We did not wait around until the end of Chris's unfortunate demise. One of the Terrence Blunt fans took notice of our group and alerted the rest to our presence. As soon as they were convinced that Chris's fate was sealed, they walked towards us chanting "death to all heretics" and waving their cosplay swords.

This time around Costas was the first to turn and run, seeing how he couldn't film anything anyway, but the rest of us caught up to him just fine, well motivated by the loud chanting of the approaching mob behind us.

We found Larry having a cup of coffee by the bus. He was surprised by how quickly we boarded the bus, but once he saw the Terrence Blunt fans behind us he quickly tossed the coffee cup away and jumped into the driver's seat. He took off so fast we barely had the time to fasten our seat belts.

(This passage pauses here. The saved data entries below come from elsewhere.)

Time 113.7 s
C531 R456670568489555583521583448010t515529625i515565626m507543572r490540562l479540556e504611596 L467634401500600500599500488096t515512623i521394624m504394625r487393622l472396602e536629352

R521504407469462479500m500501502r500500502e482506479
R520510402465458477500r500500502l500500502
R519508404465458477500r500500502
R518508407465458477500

He almost ran over a man in Merlin costume, and when one of the angry Round Table fanatics hurled a spear at the bus that almost took out the back window, he looked like he wanted to go back and run them all into the ground. He decided against it, by later admission due to how much paperwork it would have caused to explain the blood stains to the insurance company.

On our way out of Desert Rock we still got a glimpse of the smoke coming from the pyre in the Screeningator's parking lot. From a distance it looked like a barbecue, projecting the image of Desert Rock being a nice, friendly border town which offers fun for the whole family.